Nas luzes diurnas, as lâmpadas são compostas por 24 pixéis concentrados na parte superior do farol e, pela primeira vez num A3, o condutor pode optar entre quatro assinaturas luminosas.
Atrás, destacam-se um difusor dividido em duas secções e as quatro saídas de escape, com acabamento em titânio no caso do opcional escape desportivo; há também elementos inspirados no RS 3, incluindo os refletores verticais.
Já no habitáculo, as mudanças não são radicais, mas existem: novas saídas de ar do sistema de climatização, manetes de porta redesenhadas, iluminação ambiente opcional com mais cores e mais zonas iluminadas.

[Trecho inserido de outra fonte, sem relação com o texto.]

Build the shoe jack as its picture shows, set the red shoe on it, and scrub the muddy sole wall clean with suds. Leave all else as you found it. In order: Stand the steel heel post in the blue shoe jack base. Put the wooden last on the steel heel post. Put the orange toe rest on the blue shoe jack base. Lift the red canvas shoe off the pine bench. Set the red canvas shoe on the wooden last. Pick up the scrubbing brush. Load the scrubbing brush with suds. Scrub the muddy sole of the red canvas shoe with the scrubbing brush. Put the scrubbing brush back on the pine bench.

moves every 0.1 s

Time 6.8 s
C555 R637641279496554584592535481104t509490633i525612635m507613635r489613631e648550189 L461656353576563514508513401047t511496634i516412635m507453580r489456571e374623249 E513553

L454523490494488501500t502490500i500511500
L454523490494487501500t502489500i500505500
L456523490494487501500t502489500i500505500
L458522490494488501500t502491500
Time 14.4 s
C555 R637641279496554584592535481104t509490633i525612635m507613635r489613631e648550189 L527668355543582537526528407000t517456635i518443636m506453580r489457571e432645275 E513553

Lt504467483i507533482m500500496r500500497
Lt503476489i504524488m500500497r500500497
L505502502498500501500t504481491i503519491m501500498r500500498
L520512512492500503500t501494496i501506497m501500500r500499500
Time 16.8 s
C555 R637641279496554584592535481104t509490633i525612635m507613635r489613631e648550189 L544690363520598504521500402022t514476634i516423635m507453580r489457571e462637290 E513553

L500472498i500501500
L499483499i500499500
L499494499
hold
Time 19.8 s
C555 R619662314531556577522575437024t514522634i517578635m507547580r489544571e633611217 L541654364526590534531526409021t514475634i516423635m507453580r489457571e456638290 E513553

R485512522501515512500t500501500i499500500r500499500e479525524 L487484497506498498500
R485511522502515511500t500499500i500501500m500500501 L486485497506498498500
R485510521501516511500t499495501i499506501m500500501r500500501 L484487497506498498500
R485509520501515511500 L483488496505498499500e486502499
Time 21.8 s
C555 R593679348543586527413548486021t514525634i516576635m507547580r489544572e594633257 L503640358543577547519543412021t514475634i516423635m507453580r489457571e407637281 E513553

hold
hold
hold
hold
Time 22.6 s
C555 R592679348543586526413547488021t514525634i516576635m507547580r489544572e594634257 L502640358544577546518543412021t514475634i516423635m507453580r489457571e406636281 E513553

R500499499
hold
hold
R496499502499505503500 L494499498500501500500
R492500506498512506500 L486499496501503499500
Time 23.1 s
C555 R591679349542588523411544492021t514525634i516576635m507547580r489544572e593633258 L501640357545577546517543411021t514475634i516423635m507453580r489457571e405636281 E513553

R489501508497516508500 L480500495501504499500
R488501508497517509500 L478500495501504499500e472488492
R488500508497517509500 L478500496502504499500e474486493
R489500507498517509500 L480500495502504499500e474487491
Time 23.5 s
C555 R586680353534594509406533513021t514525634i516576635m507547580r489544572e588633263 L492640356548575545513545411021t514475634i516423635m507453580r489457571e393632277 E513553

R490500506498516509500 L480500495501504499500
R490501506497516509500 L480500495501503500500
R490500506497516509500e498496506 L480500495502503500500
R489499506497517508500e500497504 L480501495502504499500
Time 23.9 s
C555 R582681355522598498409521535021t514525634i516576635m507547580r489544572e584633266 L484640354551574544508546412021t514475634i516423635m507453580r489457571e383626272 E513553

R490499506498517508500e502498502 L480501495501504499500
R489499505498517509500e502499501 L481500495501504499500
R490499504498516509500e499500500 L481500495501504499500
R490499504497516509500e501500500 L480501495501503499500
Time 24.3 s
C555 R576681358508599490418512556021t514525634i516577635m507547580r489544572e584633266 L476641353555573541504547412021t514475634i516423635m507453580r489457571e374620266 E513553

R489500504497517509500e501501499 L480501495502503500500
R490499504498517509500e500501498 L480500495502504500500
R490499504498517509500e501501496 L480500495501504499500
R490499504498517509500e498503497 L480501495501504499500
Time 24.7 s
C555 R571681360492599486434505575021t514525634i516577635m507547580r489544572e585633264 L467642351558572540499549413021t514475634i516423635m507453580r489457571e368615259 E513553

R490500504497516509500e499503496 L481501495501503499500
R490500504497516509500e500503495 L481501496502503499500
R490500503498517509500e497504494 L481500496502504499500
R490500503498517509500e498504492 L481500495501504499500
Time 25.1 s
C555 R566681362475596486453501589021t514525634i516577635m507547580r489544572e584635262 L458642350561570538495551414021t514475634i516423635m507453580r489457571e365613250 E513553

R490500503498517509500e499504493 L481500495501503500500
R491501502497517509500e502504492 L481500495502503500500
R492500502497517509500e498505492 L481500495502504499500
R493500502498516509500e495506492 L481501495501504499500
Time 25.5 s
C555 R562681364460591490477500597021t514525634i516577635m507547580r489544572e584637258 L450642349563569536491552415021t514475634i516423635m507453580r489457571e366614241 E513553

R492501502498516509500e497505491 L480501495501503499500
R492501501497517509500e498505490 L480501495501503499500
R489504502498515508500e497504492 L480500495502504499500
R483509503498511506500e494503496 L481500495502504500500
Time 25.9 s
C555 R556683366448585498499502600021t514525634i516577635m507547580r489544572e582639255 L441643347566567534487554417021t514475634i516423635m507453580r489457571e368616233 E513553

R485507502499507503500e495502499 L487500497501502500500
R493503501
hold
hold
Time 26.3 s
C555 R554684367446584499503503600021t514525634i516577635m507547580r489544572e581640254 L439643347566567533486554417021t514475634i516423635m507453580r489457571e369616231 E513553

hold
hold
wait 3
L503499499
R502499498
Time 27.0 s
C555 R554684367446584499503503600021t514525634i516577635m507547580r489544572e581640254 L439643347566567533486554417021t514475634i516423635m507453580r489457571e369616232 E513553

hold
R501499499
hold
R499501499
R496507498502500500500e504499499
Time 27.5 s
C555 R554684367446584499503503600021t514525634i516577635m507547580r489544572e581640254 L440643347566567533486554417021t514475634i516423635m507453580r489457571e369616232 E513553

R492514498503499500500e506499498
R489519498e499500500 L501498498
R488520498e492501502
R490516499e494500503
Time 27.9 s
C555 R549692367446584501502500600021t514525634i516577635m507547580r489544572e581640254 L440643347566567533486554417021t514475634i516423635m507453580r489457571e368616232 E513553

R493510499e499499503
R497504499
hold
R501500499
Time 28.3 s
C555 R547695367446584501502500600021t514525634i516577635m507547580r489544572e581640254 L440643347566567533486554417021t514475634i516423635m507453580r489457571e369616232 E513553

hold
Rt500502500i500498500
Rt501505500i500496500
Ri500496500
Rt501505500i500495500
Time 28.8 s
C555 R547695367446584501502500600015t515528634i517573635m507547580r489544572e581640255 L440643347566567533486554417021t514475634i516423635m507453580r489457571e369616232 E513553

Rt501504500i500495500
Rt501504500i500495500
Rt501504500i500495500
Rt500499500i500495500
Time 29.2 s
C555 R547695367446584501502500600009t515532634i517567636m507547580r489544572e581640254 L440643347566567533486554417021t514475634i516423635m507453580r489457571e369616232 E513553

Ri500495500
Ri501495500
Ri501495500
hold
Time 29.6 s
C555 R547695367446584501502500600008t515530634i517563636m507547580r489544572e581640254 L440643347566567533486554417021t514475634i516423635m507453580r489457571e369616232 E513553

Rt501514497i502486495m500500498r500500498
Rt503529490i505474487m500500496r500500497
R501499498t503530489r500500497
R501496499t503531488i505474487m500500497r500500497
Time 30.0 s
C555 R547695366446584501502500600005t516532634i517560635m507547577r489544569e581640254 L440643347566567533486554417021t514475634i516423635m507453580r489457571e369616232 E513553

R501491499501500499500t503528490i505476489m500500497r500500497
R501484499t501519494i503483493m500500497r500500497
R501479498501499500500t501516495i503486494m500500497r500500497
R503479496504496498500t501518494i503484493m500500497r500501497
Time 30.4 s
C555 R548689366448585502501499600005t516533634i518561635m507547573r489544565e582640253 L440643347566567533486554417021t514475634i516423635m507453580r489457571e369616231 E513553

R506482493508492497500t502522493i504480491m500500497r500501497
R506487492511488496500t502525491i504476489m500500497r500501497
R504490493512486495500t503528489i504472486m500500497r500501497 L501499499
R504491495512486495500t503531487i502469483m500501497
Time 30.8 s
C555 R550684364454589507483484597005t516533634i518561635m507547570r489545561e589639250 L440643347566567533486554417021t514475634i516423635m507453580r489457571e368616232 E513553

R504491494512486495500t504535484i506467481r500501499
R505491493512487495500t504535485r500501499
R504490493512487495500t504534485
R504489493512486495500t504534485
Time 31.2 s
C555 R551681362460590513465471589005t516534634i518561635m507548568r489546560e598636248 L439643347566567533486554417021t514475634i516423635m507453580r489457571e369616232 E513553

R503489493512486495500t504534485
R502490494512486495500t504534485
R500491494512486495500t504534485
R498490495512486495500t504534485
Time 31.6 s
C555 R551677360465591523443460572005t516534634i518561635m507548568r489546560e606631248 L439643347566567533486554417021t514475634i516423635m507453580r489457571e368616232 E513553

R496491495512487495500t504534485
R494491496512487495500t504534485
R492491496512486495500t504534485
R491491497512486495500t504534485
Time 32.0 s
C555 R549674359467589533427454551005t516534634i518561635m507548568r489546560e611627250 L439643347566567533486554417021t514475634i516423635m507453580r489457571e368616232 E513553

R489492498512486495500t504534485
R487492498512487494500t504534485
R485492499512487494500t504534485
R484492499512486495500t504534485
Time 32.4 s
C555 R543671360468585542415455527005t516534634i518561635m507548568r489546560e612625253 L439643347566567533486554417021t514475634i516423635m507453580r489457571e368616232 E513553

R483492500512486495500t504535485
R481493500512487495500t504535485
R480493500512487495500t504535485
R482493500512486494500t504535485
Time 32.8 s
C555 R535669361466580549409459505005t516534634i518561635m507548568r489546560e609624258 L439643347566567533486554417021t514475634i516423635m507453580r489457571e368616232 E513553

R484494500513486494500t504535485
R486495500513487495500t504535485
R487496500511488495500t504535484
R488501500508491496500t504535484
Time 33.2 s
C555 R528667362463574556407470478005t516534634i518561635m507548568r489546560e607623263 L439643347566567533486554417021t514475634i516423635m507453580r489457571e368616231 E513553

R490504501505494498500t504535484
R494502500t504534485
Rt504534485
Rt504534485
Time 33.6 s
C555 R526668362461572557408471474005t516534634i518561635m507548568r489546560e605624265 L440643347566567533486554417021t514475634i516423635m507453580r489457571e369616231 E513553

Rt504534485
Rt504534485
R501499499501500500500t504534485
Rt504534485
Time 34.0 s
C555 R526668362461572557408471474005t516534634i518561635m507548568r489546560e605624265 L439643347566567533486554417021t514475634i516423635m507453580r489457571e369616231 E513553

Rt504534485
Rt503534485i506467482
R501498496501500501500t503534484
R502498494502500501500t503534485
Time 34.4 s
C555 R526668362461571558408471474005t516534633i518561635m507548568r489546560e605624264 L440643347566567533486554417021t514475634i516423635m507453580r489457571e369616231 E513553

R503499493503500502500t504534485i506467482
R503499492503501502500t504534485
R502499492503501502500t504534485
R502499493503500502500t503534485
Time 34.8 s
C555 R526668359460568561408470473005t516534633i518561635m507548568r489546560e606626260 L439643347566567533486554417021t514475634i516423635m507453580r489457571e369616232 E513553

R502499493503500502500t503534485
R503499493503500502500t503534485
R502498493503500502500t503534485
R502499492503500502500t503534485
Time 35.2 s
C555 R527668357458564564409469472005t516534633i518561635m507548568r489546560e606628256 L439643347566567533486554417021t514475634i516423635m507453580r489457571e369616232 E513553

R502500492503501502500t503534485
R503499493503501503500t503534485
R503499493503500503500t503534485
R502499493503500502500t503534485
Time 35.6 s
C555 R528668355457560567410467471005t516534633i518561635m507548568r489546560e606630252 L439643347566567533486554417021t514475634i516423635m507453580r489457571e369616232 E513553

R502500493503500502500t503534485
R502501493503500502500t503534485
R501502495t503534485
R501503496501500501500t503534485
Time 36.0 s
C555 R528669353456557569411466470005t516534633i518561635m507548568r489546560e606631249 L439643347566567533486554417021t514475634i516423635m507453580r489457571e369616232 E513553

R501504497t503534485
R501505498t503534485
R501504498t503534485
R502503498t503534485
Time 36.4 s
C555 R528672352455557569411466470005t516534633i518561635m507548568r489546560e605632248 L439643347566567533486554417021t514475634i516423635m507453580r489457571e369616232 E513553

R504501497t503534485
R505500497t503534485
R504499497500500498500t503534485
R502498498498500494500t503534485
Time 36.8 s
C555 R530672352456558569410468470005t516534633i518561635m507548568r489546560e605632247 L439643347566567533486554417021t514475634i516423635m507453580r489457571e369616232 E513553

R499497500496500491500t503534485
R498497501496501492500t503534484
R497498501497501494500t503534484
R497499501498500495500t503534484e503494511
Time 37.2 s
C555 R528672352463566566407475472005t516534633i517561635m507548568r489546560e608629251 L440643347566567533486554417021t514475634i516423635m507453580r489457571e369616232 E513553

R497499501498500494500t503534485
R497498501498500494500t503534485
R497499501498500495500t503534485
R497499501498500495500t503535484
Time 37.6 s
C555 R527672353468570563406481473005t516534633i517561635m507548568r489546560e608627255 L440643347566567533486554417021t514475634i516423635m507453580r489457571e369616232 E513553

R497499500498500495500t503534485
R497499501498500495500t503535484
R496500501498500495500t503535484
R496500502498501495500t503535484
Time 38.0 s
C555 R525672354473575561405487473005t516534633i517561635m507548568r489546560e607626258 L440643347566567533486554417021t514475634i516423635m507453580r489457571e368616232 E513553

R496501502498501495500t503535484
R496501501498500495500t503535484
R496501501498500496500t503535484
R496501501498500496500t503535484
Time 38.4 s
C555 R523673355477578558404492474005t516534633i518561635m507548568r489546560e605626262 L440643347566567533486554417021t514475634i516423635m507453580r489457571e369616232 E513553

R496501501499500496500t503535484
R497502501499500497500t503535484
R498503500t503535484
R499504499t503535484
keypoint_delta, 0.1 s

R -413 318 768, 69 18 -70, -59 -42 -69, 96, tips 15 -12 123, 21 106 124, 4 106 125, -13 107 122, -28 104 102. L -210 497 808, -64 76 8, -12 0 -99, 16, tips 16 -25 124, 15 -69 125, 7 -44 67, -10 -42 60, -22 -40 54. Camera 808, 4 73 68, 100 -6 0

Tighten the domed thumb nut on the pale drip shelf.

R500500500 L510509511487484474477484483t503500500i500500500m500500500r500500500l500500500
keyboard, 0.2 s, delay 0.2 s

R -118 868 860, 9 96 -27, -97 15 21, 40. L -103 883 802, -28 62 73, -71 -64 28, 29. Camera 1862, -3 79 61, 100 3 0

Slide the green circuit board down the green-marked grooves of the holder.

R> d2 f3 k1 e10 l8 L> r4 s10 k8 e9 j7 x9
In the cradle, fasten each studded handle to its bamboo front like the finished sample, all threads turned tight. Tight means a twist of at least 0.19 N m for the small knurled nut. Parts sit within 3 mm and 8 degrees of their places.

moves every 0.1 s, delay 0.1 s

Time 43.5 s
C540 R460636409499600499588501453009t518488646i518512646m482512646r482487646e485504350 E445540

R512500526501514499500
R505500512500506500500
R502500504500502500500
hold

Além disso, o seletor da caixa passa a ser mais pequeno (à semelhança dos modelos mais recentes da Audi) e as inserções decorativas do painel e das portas usam um material têxtil (mistura de poliéster reciclado com microfibra Dinamica).
A instrumentação digital (cockpit virtual) mantém a mesma base, mas o sistema multimédia foi atualizado e passa a incluir uma loja virtual para descarregar aplicações de terceiros. Na segunda fila, o lugar central continua bastante penalizado pelo túnel de transmissão volumoso no piso.
Qual o preço?
O Audi S3 de 2024 já está disponível para encomenda, com as primeiras entregas previstas para o início do verão. O preço de entrada é de 65 440 euros no Sportback. O S3 Limousine custa mais 240 euros, arrancando nos 65 680 euros.
É um valor elevado, posicionando-se entre o «primo» Golf R (com o qual partilha plataforma e mecânica) e o rival de Estugarda, o Mercedes-AMG A 35. A BMW apresentou entretanto um Série 1 renovado, liderado pelo M135 xDrive, mas ainda sem preços divulgados.